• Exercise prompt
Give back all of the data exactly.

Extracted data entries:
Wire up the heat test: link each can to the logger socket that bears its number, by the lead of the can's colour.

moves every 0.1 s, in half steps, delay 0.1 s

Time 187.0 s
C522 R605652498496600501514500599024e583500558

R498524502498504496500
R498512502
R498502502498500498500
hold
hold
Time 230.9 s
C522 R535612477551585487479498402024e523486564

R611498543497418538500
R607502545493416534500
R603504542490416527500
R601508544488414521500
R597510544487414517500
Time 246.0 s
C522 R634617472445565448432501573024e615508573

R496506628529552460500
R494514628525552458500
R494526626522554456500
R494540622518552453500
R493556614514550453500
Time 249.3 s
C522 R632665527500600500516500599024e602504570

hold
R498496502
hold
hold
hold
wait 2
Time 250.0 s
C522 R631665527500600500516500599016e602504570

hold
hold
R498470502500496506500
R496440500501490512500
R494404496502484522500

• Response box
Wire up the heat test: link each can to the logger socket that bears its number, by the lead of the can's colour.

moves every 0.1 s, in half steps, delay 0.1 s

Time 187.0 s
C522 R605652498496600501514500599024e583500558

R498524502498504496500
R498512502
R498502502498500498500
hold
hold
Time 230.9 s
C522 R535612477551585487479498402024e523486564

R611498543497418538500
R607502545493416534500
R603504542490416527500
R601508544488414521500
R597510544487414517500
Time 246.0 s
C522 R634617472445565448432501573024e615508573

R496506628529552460500
R494514628525552458500
R494526626522554456500
R494540622518552453500
R493556614514550453500
Time 249.3 s
C522 R632665527500600500516500599024e602504570

hold
R498496502
hold
hold
hold
wait 2
Time 250.0 s
C522 R631665527500600500516500599016e602504570

hold
hold
R498470502500496506500
R496440500501490512500
R494404496502484522500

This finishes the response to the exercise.